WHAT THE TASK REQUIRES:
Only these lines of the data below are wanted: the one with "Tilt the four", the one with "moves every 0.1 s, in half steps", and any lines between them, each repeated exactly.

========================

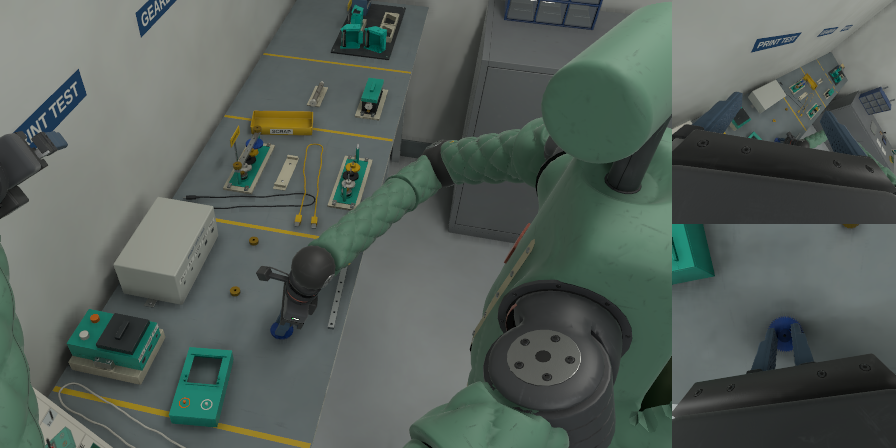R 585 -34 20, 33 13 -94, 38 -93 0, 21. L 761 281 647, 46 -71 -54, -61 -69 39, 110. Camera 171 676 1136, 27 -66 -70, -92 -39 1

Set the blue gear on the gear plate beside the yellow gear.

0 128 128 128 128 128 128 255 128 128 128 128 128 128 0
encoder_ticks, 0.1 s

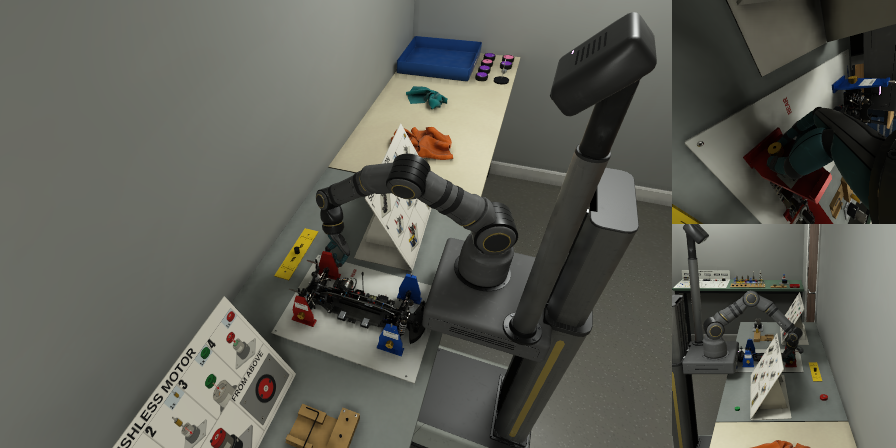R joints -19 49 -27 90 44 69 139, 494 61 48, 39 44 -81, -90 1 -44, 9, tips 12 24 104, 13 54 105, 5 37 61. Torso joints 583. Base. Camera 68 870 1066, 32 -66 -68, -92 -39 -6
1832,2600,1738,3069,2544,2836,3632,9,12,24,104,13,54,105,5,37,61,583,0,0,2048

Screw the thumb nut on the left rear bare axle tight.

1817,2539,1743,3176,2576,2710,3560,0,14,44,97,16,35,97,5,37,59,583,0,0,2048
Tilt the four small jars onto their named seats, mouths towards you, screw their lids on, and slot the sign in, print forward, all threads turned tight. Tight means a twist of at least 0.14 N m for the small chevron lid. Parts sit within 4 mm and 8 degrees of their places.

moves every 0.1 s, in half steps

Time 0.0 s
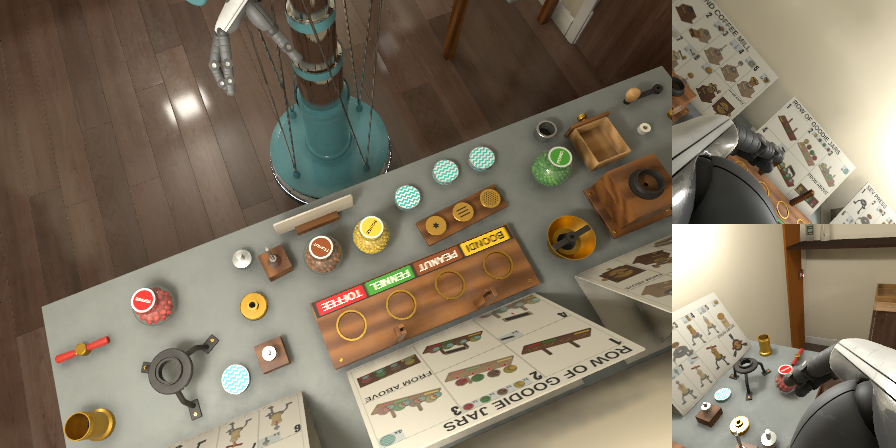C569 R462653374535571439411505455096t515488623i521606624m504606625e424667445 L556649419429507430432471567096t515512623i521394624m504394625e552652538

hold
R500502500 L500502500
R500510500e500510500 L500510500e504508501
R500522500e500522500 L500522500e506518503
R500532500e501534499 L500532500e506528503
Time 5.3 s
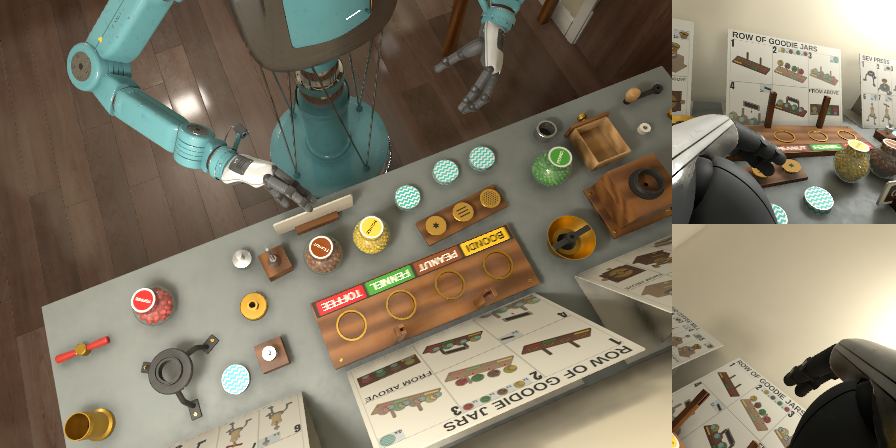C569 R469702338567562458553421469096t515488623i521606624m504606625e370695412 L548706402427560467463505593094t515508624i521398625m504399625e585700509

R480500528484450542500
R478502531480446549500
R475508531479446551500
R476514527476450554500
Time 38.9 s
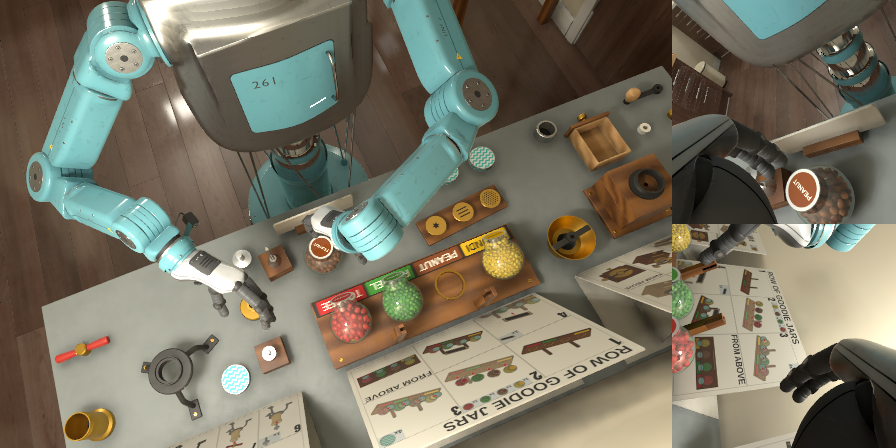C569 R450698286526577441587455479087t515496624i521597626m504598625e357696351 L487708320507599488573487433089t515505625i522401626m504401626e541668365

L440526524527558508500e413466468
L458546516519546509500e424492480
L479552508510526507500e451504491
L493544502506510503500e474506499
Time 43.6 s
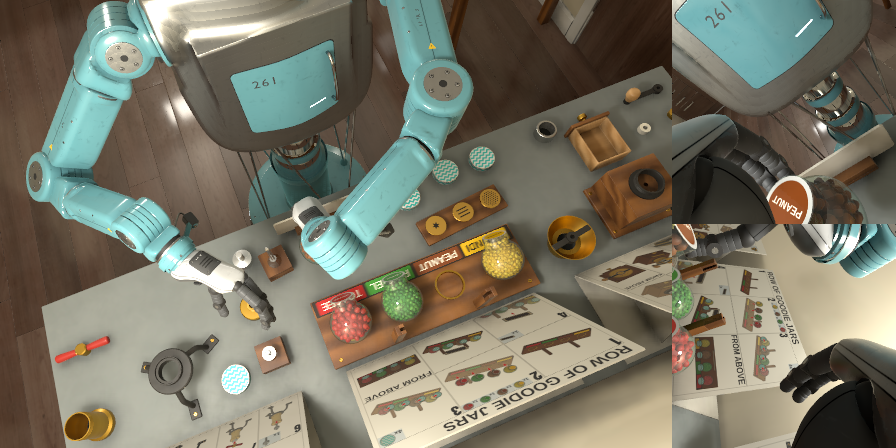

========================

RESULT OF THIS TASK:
Tilt the four small jars onto their named seats, mouths towards you, screw their lids on, and slot the sign in, print forward, all threads turned tight. Tight means a twist of at least 0.14 N m for the small chevron lid. Parts sit within 4 mm and 8 degrees of their places.

moves every 0.1 s, in half steps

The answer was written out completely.